More about Moore and Arar
Bob Moore is a research staff member at IBM Research-Almaden in San Jose, Calif. He is the lead conversation analyst on IBM's conversational UX design project. Prior to working at IBM, Moore was a researcher at Yahoo Labs and at the Xerox Palo Alto Research Center, and was a game designer at The Multiverse Network. He has a Ph.D. in sociology from Indiana University Bloomington with concentrations in ethnomethodology, conversation analysis and ethnography.
Raphael Arar is a UX designer and researcher at IBM Research-Almaden. Previously, he was the lead UX designer for the Apple and IBM partnership and lecturer at the University of Southern California's Media Arts and Practice Division. Arar holds an MFA from the California Institute of the Arts and his artwork has been shown at museums, conferences, festivals and galleries internationally. In 2017, he was recognized as one of Forbes' "30 Under 30" in enterprise technology.
I understand you provide a method for that in IBM's Natural Conversation Framework.
Moore: We do. We recommend a method where there are six actions that the user can always take at any time to help navigate that conversation space.

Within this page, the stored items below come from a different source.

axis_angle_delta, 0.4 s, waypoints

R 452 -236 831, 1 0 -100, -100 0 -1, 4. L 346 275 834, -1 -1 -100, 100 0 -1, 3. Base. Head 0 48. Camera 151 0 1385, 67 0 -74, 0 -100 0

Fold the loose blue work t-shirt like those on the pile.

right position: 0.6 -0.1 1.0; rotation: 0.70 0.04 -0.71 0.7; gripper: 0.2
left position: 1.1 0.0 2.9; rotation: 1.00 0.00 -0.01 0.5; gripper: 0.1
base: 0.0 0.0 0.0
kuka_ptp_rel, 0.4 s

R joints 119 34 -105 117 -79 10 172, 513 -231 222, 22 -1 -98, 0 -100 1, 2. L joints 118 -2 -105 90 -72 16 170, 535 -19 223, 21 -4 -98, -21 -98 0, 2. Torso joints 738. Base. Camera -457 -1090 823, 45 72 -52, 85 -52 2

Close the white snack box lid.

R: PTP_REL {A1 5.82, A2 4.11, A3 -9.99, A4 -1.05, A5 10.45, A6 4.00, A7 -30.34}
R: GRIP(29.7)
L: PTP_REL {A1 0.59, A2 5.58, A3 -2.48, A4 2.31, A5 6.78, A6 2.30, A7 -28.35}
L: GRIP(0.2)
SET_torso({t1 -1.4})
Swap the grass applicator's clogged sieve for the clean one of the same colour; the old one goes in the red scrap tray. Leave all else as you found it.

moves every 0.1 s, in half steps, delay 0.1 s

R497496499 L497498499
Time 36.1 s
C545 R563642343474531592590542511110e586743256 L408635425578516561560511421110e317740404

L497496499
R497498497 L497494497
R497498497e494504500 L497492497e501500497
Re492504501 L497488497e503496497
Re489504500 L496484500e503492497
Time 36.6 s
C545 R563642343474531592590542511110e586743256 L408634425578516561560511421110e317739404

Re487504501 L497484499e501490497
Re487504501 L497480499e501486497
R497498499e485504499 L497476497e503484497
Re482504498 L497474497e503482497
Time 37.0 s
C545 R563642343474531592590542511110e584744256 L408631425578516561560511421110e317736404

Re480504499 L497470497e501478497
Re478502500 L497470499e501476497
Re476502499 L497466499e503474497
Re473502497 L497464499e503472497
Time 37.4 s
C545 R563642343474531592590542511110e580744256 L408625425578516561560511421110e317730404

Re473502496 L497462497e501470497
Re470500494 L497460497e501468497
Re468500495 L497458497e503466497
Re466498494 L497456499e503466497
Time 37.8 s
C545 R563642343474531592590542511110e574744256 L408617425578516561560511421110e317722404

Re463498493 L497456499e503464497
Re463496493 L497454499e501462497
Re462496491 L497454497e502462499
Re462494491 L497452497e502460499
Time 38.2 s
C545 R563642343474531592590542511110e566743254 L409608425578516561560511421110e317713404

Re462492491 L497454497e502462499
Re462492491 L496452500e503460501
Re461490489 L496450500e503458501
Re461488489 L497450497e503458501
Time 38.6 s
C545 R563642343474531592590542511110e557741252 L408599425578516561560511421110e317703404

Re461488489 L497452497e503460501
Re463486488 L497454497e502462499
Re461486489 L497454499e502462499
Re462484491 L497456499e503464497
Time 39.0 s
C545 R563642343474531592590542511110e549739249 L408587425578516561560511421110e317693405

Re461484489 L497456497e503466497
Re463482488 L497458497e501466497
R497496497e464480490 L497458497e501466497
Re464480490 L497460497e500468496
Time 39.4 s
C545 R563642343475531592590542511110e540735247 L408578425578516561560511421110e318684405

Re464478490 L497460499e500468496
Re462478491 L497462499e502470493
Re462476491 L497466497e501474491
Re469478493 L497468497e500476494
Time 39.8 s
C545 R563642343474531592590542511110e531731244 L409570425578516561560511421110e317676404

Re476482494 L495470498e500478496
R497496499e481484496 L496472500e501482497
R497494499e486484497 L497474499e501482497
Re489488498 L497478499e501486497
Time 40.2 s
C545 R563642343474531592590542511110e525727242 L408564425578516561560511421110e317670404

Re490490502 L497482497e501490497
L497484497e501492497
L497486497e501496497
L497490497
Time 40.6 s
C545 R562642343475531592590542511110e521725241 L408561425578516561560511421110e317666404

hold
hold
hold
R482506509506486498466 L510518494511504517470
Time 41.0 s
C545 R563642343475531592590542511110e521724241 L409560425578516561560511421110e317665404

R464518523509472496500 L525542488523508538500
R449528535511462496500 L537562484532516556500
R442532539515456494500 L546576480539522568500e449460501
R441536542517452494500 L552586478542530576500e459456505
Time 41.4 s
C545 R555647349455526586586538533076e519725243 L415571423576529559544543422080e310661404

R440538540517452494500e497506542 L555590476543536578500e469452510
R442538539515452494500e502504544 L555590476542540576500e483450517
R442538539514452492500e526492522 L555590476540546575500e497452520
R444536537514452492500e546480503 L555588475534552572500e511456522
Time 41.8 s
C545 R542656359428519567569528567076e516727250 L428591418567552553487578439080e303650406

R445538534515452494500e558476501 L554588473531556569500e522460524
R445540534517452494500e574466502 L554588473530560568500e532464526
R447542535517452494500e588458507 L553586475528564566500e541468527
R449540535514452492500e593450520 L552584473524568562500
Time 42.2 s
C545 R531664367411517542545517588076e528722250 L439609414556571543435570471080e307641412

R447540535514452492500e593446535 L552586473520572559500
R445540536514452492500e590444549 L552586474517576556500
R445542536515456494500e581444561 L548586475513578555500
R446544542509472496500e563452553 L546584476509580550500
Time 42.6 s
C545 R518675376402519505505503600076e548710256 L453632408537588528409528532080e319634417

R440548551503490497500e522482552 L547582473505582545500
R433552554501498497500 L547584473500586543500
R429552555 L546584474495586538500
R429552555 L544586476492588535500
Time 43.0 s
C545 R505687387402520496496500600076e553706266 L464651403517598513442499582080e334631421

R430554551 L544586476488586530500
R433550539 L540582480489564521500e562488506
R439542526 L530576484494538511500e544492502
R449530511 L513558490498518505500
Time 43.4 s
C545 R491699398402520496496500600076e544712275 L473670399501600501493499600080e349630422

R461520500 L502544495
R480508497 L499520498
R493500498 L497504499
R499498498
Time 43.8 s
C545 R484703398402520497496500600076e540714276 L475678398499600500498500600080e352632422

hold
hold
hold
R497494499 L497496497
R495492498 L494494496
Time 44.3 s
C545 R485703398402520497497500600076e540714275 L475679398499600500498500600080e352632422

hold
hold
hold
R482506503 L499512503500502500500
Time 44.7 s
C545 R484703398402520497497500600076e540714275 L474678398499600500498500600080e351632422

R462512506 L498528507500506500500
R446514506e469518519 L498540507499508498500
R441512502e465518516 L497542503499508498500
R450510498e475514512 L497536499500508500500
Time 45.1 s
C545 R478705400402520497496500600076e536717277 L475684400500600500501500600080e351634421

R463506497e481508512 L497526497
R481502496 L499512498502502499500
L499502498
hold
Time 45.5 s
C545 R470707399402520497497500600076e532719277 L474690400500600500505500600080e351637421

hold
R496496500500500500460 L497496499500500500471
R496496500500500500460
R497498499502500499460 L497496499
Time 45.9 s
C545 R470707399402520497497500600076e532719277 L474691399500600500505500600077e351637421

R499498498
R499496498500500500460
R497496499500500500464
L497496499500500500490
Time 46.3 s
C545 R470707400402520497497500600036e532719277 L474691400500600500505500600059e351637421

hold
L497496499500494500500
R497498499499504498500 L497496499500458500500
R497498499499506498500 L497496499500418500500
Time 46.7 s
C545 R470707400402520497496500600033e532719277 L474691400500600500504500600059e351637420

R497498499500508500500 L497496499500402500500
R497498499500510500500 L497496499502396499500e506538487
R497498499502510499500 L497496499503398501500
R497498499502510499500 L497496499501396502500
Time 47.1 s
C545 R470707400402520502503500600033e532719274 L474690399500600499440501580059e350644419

- You can always ask [the AI agent], 'What can you do?' or 'What do you know?' In other words, you can always ask the system what its capabilities are and start a conversation with a system about its own capabilities. That's critical for exactly the reason that Raphael just said; you don't want people going down a path about movie times when this is a travel app and its capability is booking flights.
- You should always be able to ask the system, 'What did you say?' or 'Say that again.' -- especially if it's a voice interface, because, once the assistant says something [and you don't hear it], it's gone.
- You should always be able to ask the system, 'What do you mean?' and ask it to paraphrase what it said. [The AI agent] should be able to elaborate on what it said and what it's asking you to do, especially when it's giving you instructions. That's help at a local, turn-by-turn level.
- You should also be able to, at any time, say 'OK' or 'Thanks' and close down the current sequence to show that you're ready to move on.
- You should also be able to escape from a sequence or abort a sequence. For example, [if] I ask for movie times and [the AI agent] comes back with something that's the wrong answer, I could say, 'OK, thanks,' and close it and that means we're good. Or I could say, 'Nevermind' or 'Forget it,' and basically escape from that sequence. You should be able to do that anytime so you don't get stuck.
- You should always be able to say 'Goodbye' to end a conversation and show that you're done. That gives the system an opportunity to deal with last topics. If it wants to get your email address or if it wants you to, god forbid, take a survey or something like that, it gives closure. It's ending the session.
That's our recommendation for navigating [a conversational interface]. If we teach the user those things, which are completely built on what we naturally do in conversation, then, if they get lost in the conversation, they know how to get out of a sequence and how to get help for a sequence.